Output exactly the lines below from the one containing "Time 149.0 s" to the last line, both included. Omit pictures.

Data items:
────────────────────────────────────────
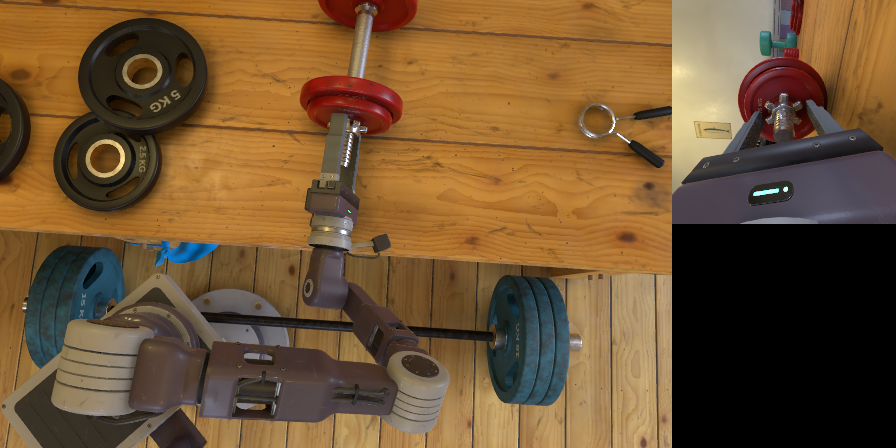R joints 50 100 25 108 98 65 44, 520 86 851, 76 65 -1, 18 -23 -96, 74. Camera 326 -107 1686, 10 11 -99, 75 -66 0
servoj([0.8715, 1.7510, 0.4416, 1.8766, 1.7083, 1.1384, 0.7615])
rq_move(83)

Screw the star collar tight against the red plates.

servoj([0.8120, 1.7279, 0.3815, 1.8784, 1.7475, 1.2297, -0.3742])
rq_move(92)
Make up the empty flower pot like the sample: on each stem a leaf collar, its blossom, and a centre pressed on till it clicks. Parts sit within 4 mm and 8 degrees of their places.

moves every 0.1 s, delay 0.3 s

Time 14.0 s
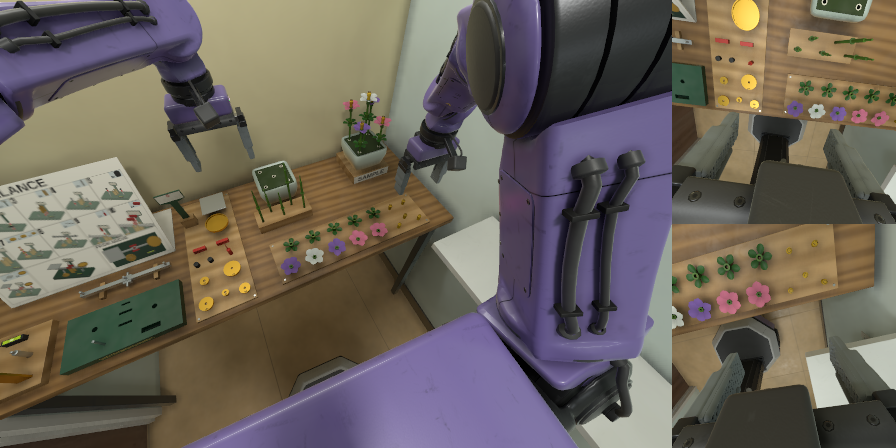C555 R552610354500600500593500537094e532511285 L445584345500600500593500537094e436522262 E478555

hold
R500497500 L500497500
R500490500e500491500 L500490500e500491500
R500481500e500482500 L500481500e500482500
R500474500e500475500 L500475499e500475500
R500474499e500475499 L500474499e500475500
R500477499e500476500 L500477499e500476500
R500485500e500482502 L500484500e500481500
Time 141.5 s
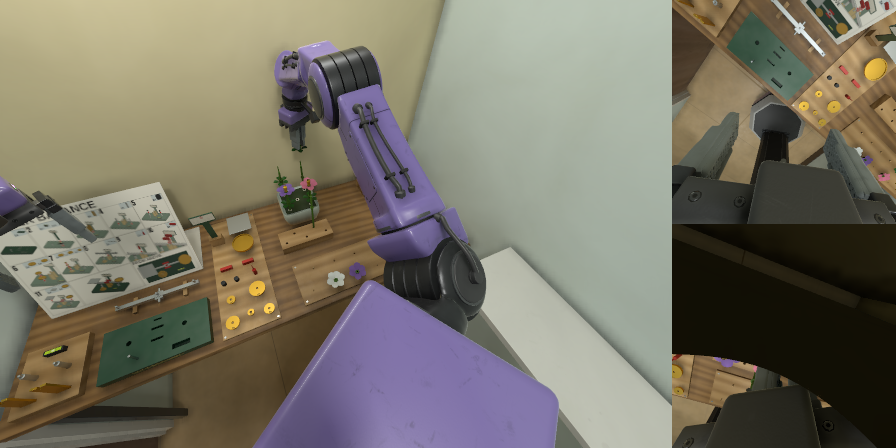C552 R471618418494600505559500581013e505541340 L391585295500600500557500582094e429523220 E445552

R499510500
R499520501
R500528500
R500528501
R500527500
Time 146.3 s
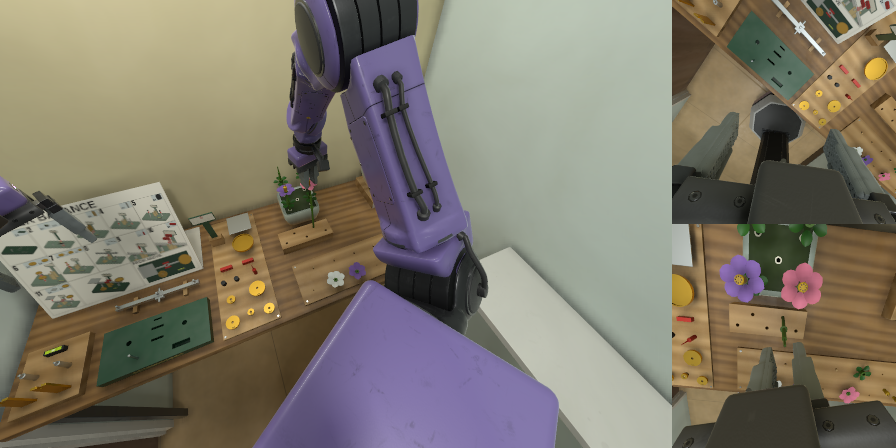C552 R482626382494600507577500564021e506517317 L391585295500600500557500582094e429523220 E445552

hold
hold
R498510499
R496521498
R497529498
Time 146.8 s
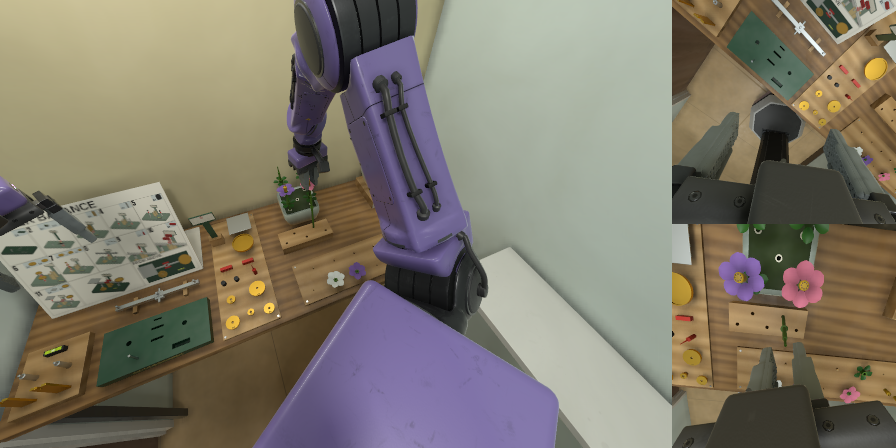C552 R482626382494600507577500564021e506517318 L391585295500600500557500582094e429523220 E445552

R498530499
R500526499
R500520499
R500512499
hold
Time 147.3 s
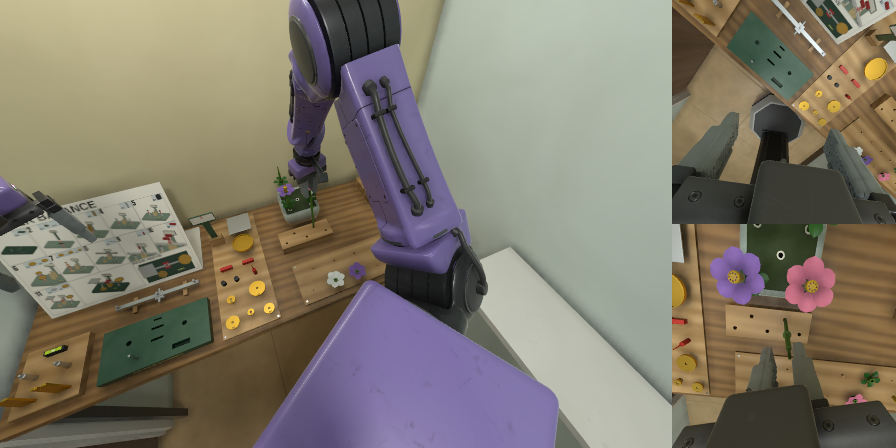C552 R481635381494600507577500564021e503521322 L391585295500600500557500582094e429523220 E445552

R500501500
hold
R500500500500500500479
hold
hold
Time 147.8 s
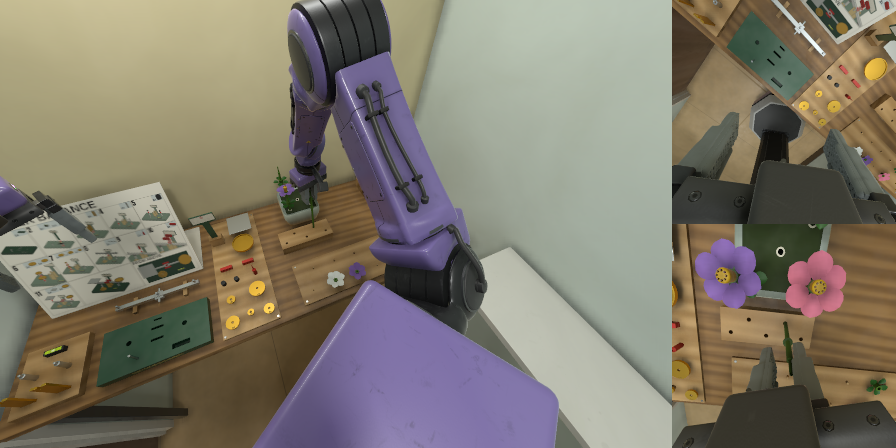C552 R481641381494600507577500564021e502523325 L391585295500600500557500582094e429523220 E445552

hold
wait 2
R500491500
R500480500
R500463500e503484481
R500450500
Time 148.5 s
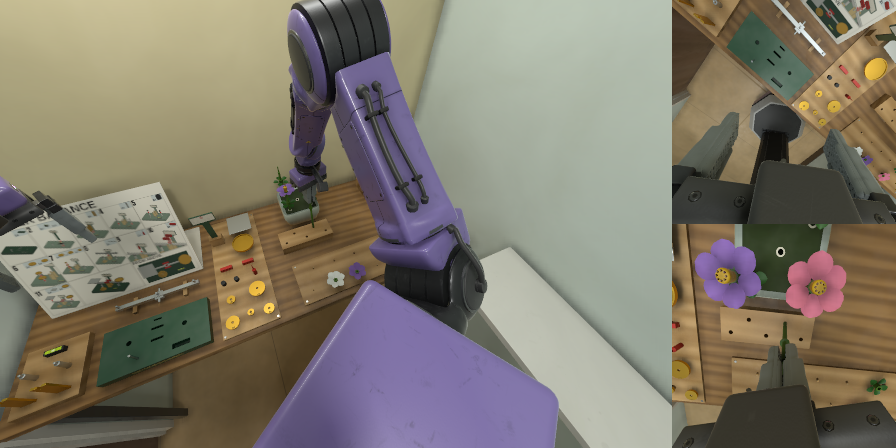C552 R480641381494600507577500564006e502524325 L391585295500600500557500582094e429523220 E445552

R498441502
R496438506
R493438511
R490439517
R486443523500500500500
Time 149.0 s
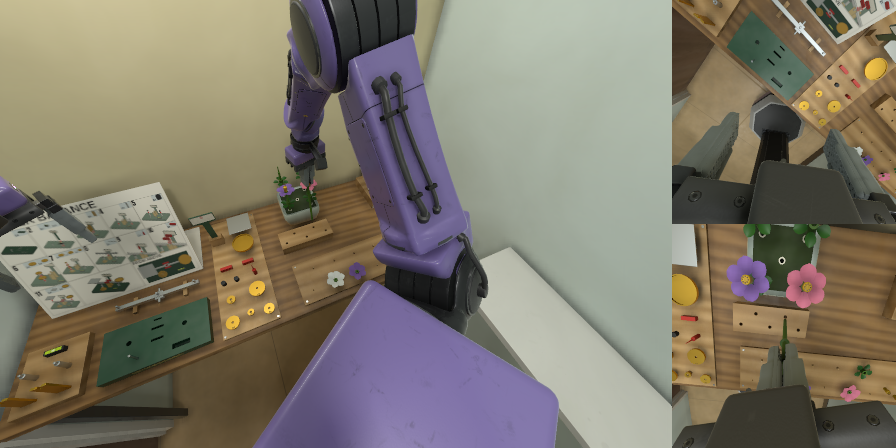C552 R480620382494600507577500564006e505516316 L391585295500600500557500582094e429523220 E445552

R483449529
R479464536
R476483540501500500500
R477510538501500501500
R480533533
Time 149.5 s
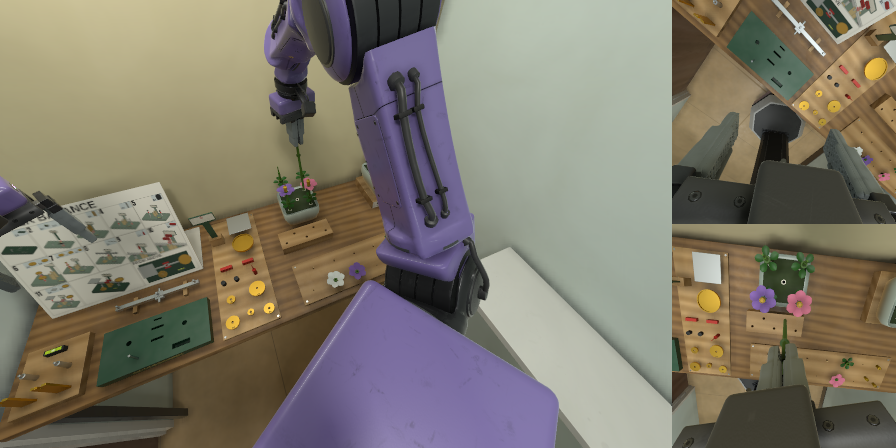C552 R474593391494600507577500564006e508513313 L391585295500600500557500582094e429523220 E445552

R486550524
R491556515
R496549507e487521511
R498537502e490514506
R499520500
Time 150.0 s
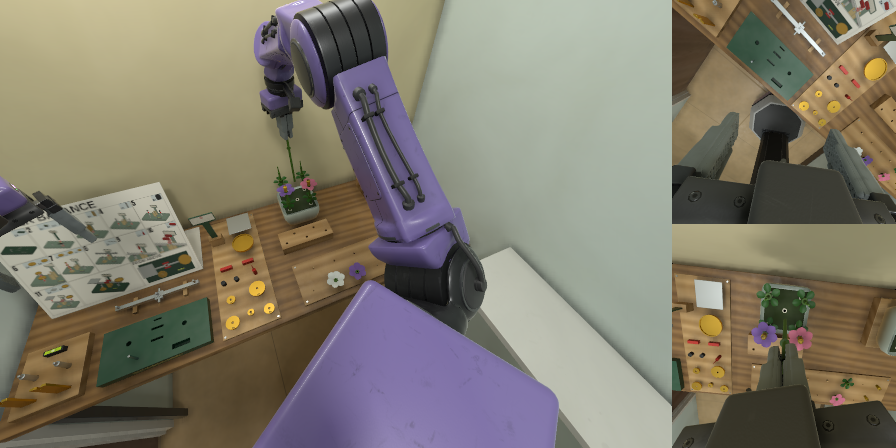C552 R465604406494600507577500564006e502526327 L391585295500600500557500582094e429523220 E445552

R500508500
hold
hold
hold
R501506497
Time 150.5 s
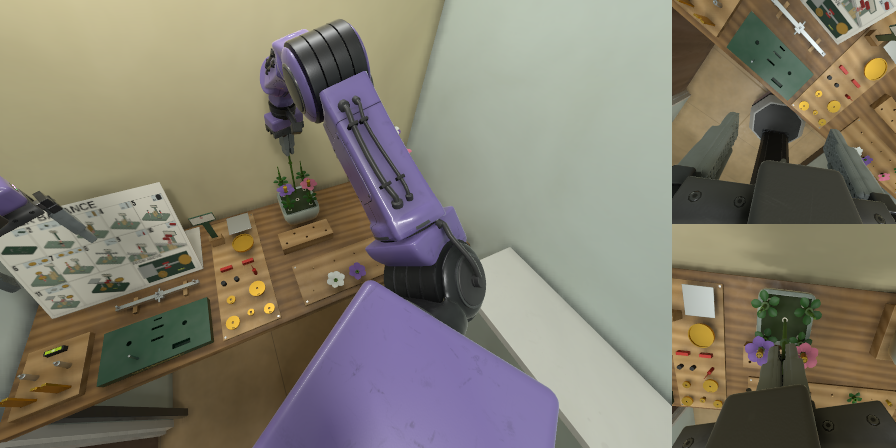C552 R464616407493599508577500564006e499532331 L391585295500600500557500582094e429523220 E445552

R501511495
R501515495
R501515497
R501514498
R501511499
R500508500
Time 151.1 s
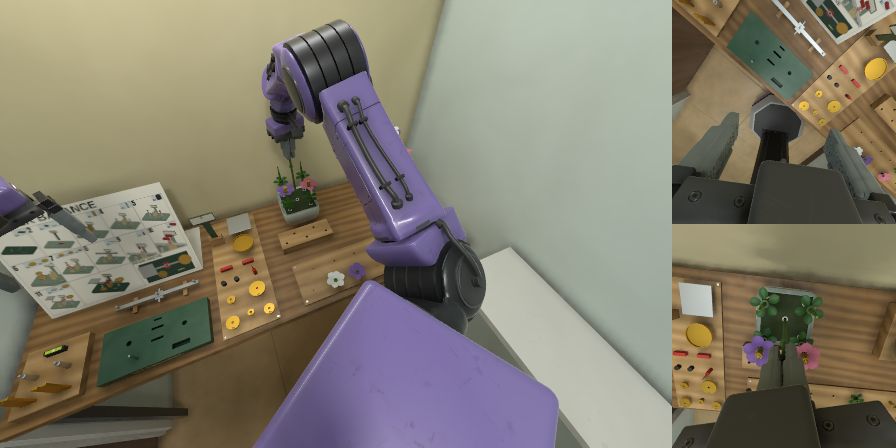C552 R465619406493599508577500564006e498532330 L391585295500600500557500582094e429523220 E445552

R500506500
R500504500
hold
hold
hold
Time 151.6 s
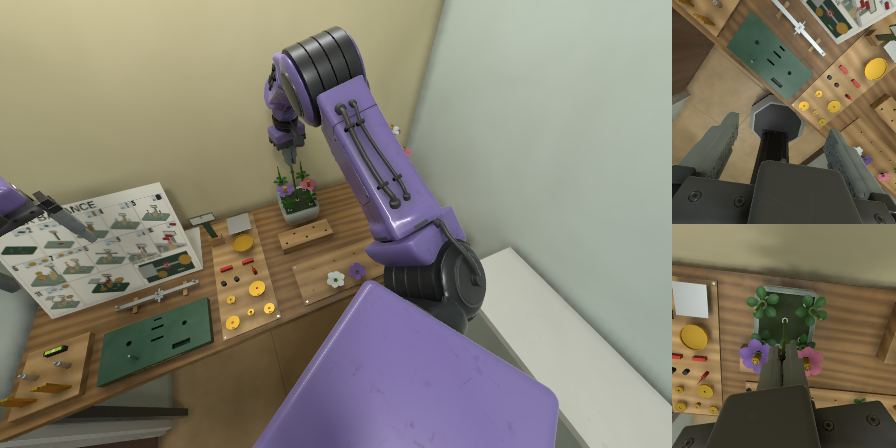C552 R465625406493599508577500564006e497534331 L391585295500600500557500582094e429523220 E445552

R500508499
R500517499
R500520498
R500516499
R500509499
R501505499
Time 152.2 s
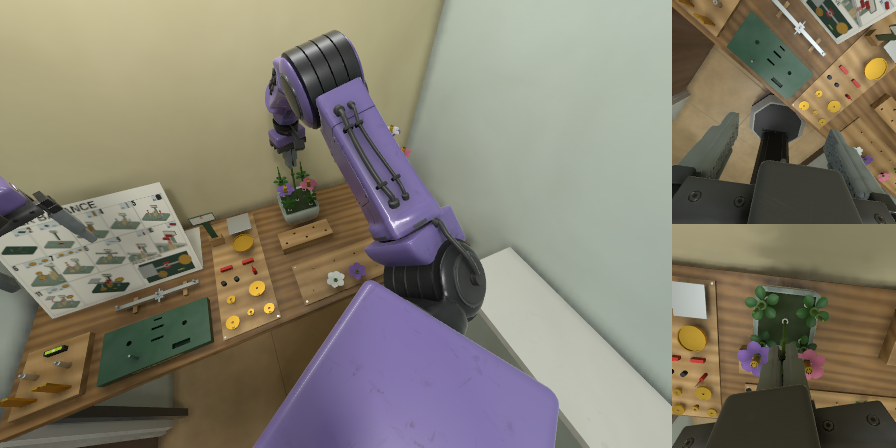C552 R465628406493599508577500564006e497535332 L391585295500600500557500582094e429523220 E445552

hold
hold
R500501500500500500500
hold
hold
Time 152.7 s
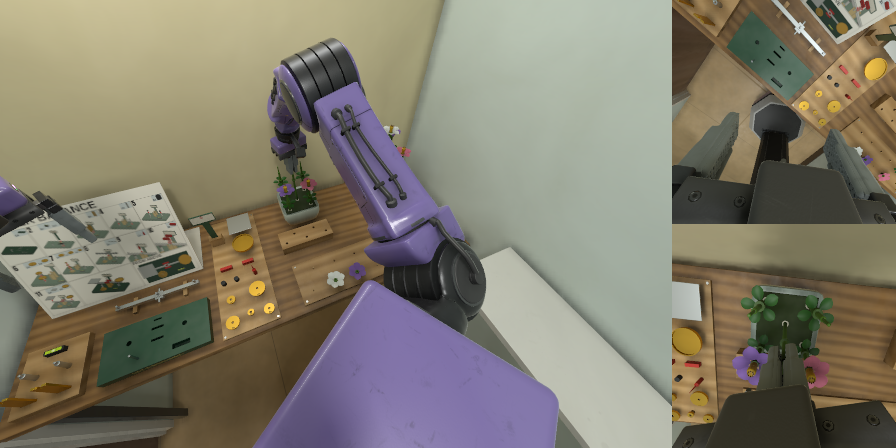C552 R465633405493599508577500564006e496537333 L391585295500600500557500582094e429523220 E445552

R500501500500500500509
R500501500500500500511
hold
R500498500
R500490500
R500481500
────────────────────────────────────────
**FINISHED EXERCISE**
Time 149.0 s
C552 R480620382494600507577500564006e505516316 L391585295500600500557500582094e429523220 E445552

R483449529
R479464536
R476483540501500500500
R477510538501500501500
R480533533
Time 149.5 s
C552 R474593391494600507577500564006e508513313 L391585295500600500557500582094e429523220 E445552

R486550524
R491556515
R496549507e487521511
R498537502e490514506
R499520500
Time 150.0 s
C552 R465604406494600507577500564006e502526327 L391585295500600500557500582094e429523220 E445552

R500508500
hold
hold
hold
R501506497
Time 150.5 s
C552 R464616407493599508577500564006e499532331 L391585295500600500557500582094e429523220 E445552

R501511495
R501515495
R501515497
R501514498
R501511499
R500508500
Time 151.1 s
C552 R465619406493599508577500564006e498532330 L391585295500600500557500582094e429523220 E445552

R500506500
R500504500
hold
hold
hold
Time 151.6 s
C552 R465625406493599508577500564006e497534331 L391585295500600500557500582094e429523220 E445552

R500508499
R500517499
R500520498
R500516499
R500509499
R501505499
Time 152.2 s
C552 R465628406493599508577500564006e497535332 L391585295500600500557500582094e429523220 E445552

hold
hold
R500501500500500500500
hold
hold
Time 152.7 s
C552 R465633405493599508577500564006e496537333 L391585295500600500557500582094e429523220 E445552

R500501500500500500509
R500501500500500500511
hold
R500498500
R500490500
R500481500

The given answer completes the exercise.